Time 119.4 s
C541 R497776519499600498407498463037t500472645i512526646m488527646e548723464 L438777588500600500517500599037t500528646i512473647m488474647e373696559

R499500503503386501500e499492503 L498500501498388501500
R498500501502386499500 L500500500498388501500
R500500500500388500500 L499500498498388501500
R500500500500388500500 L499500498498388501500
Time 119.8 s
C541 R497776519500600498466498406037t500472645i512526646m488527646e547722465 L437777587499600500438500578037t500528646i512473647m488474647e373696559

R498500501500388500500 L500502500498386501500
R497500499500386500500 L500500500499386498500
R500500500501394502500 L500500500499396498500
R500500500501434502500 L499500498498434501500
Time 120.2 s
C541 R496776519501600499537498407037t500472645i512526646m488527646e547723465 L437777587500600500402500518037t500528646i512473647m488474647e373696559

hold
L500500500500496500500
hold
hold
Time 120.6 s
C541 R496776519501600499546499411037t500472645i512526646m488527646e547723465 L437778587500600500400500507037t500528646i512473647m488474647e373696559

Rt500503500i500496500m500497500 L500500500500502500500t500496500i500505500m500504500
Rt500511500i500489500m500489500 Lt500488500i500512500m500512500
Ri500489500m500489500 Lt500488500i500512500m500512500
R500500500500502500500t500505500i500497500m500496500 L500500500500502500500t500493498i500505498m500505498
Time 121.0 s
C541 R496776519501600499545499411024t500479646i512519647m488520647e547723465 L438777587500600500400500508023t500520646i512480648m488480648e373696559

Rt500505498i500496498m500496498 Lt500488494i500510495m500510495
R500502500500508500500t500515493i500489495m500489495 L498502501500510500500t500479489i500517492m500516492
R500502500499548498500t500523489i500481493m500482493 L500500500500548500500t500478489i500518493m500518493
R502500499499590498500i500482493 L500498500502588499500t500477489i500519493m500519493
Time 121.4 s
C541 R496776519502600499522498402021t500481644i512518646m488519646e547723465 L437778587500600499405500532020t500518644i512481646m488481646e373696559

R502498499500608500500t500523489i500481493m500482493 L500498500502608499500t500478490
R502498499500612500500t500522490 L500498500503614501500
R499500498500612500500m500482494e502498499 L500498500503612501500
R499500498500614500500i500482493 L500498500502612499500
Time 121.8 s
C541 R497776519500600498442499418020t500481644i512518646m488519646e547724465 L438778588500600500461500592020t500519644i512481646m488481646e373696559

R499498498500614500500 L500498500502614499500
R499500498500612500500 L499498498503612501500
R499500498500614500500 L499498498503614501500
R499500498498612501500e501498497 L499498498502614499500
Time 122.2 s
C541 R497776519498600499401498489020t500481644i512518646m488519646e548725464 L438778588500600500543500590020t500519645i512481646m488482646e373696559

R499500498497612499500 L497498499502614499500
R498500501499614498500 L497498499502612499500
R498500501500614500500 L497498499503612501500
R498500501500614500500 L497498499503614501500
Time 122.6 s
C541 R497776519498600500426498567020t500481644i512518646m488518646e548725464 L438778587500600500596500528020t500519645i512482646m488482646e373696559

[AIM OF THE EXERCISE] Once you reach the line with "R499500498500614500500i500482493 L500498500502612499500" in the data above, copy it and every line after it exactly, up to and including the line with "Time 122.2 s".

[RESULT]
R499500498500614500500i500482493 L500498500502612499500
Time 121.8 s
C541 R497776519500600498442499418020t500481644i512518646m488519646e547724465 L438778588500600500461500592020t500519644i512481646m488481646e373696559

R499498498500614500500 L500498500502614499500
R499500498500612500500 L499498498503612501500
R499500498500614500500 L499498498503614501500
R499500498498612501500e501498497 L499498498502614499500
Time 122.2 s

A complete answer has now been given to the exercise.